2.2 Stimulated recall
Stimulated recall comprises introspective procedures through which participants' cognitive processes help learners engage in more effective learning by adopting a stimulus (normally a recorded video) to be delivered to the student at the time of learning (Iovane, Salerno, Giordano, Ingenito, & Mangione, 2012). Bloom (1953) observed that SR could be useful for examining humans' covert cognitive behavior. In addition, many constructivists, based on the theory of constructivism, have found that stimulated recall is a valid approach to aid students' learning strategies (Jensen, 2000).
The decades of research in the domain of SR‐enhanced learning can be categorized into three main categories. The first is the effectiveness of this method with regard to both learning outcomes and interactive cognitions. Lindgren's (2002) research presented that learners' EFL writing skills were significantly improved when SR was adopted (Lindgren, 2002). Furthermore, a study using video clips and photographs to stimulate primary school children to recall science center exhibits resulted in higher engagement with the science center (Lindgren, 2002). Additionally, SR is regarded as a useful method for constructing individuals' relationship between cognition and behaviors within learners (Meade & McMeniman, 1992). Second, SR has been extensively implemented in various research contexts within a variety of academic subjects as diverse as second language learning (Gass, 2001; Selinker & Gass, 2008) and nursing education (Wang, Liang, Blazeck, & Greene, 2015), as well as a variety of learning setups (e.g., traditional face‐to‐face delivery versus online setups) and a variety of participants (e.g., primary school students and mature students). Third, the stimulus source may differ from one research context to another. For instance, some studies indicated that although SR generally includes audio–video replay, another variant of the stimulus could include participants' physiological data (Jennett & Affleck, 1998).
Although the majority of studies have shed light on the strengths of SR, the different applications of SR and the variety of stimuli that may potentially be used highlight some questions. For instance, current research does not explain an issue that is mostly concerned with SR as a method (Tjeerdsma, 1997): the supplement of information to incomplete memories or rather introspection. This question may be attributed to the observation that the stimulus sources, normally presented in audio–video narrative episodes, may not be able to produce cognition per se (Wilcox & Trudel, 1998). This assumption is consistent with Gass' (2001) research, which points out that recall may decay with delayed protocols because learners may treat a stimulus as a recollection instead of a reflection. It is therefore plausible that the type of stimulus used in SR may stimulate users' cognitive activity in different ways. In what follows, we discuss the effects of biofeedback on learning.
2.3 Biofeedback
Biofeedback, which includes a series of physiological stimuli, has been widely employed to investigate users' emotional states when operating many smart devices (Huang, Hwang, & Chen, 2014; Picard & Picard, 1997). Biofeedback makes it possible to narrow the gap between the human and the machine (Sano & Picard, 2013) by computing humans' affection through the recognition and analysis of humans' physiological signals. We propose that the usage the biofeedback could benefit the enhancement of personalized human–computer interactions.

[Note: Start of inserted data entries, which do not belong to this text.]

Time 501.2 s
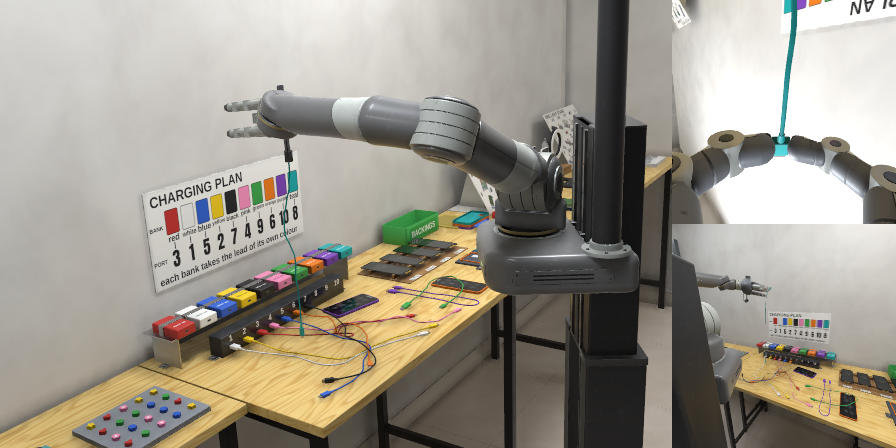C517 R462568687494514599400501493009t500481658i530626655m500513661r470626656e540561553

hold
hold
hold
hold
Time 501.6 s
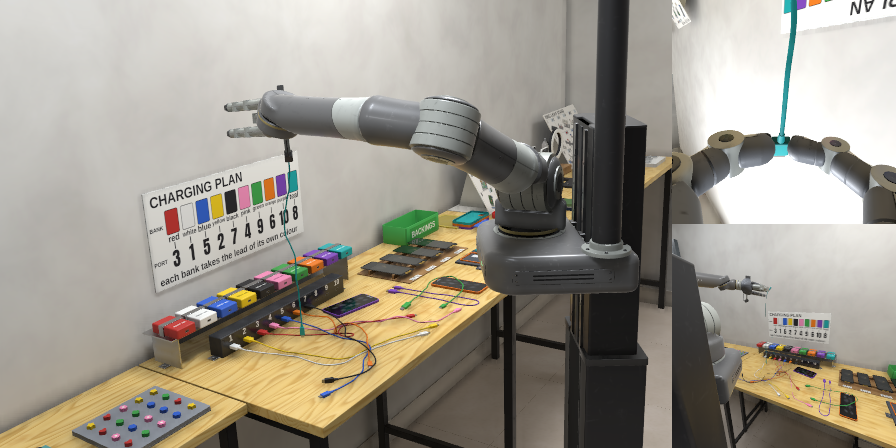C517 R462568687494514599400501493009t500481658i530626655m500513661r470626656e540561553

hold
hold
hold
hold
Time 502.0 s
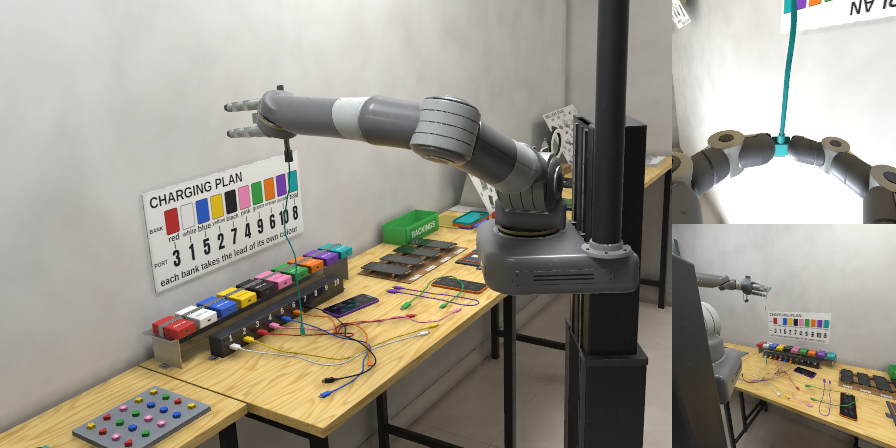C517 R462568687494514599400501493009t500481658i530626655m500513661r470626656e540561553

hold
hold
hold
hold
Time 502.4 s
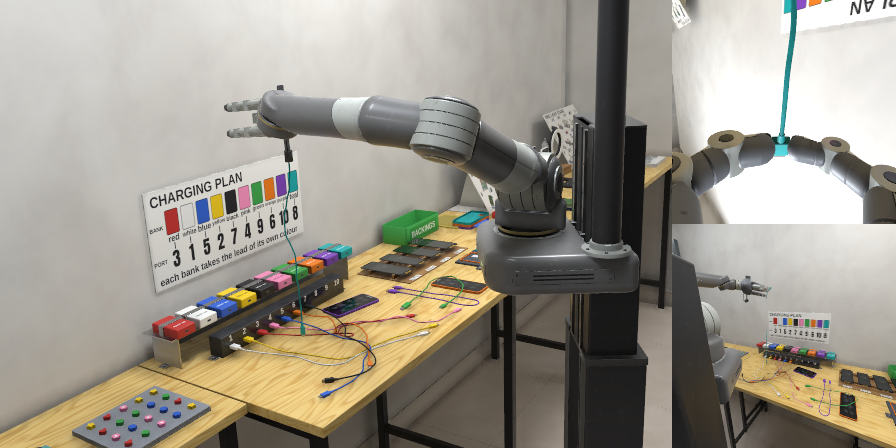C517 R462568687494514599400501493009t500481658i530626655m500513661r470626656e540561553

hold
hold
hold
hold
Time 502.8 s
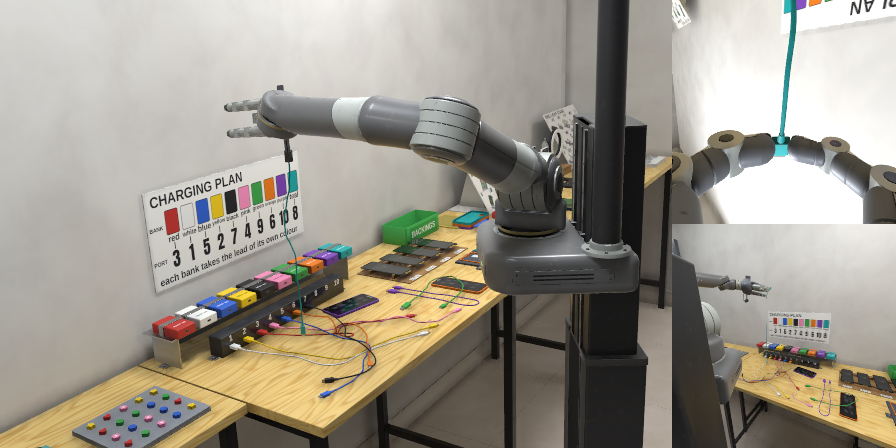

With the increase of research improvements in physiology, many smart devices and systems have been improved and are being used extensively in different fields of application (e.g., psychology, neuro‐sciences, and education). Among these tools, eye trackers and portable EEGs are normally recommended as a method, especially in E‐learning settings, due to their portability and economical costs. As far as eye tracking is concerned, researchers take into consideration seven research themes and three eye‐tracks measurements, namely, the position of fixation (to test location of interest), the fixation duration (to examine the extent to which readers focus on a target), and the scan‐path (to explore reading habits); all of these provide a promising channel to help connect learners' cognition to learning outcomes (Lai et al., 2013).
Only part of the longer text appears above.